We underline that the market power-R&D link is highly firm- and industry-specific. The implications of our work concern both antitrust and innovation policy. With regard to the latter, persistence in R&D efforts should be encouraged, as R&D effort is a state-dependent process in which past experience is an incentive to continue the effort by producing positive time spillovers. Particularly important for small companies, which are less endowed with internal funds and market power, is the creation of a less uncertain financial support and institutional environment, less influenced by territorial divisions, so as to enable them to bear the sunk costs of R&D and to be more responsive in their investment decisions (less influenced by ’cautionary effects’). As far as antitrust policy is concerned, the suggestion is not to limit oneself to the assessment of the firms directly involved in the merger, but to broaden the analysis to the consideration of the repercussions that the proposed merger may have along the entire supply chain in which the firms operate. In the light of what has been said with regard to innovation policy, a merger could be advantageous for small companies if it enables them to overcome constraints on the continuity of the innovation effort.
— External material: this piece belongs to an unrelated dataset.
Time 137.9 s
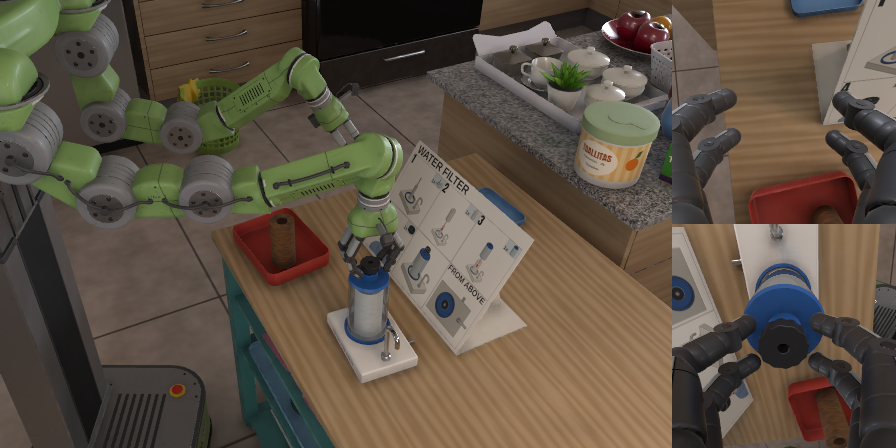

Some questions are open for further research: first, more attention should be paid to the construction of valid measures for market power, as traditional ones (such as price–cost margin) are probably insufficient to describe competitive pressure. We believe that our measure, which takes into account a microeconomic concept such as elasticity of demand at the firm level, may be appropriate. If the data were collected annually, it would also be possible to explore long-run dynamics, perhaps in comparison with the SSNIP test (small but significant non transitory increase in price test) used to define markets in competition economics, before measuring market power in the defined market.

Secondly, an extension of our research could distinguish the event “R&D effort interruption” from acquisition. A firm that successfully innovates but is unable to fully appropriate the returns of its efforts (for example, because it does not have the resources to adequately advertise and distribute its products) could be acquired by a larger firm. To establish the continuity of the innovation effort, it would therefore be appropriate to consider that the R&D activity was not interrupted, but transferred to another company.

Finally, the analysis of R&D patterns at the industry level prompts further research, the nature of which should be both theoretical and empirical, regarding the repercussions of horizontal and vertical mergers on the R&D performance of industries and supply chains in the long run.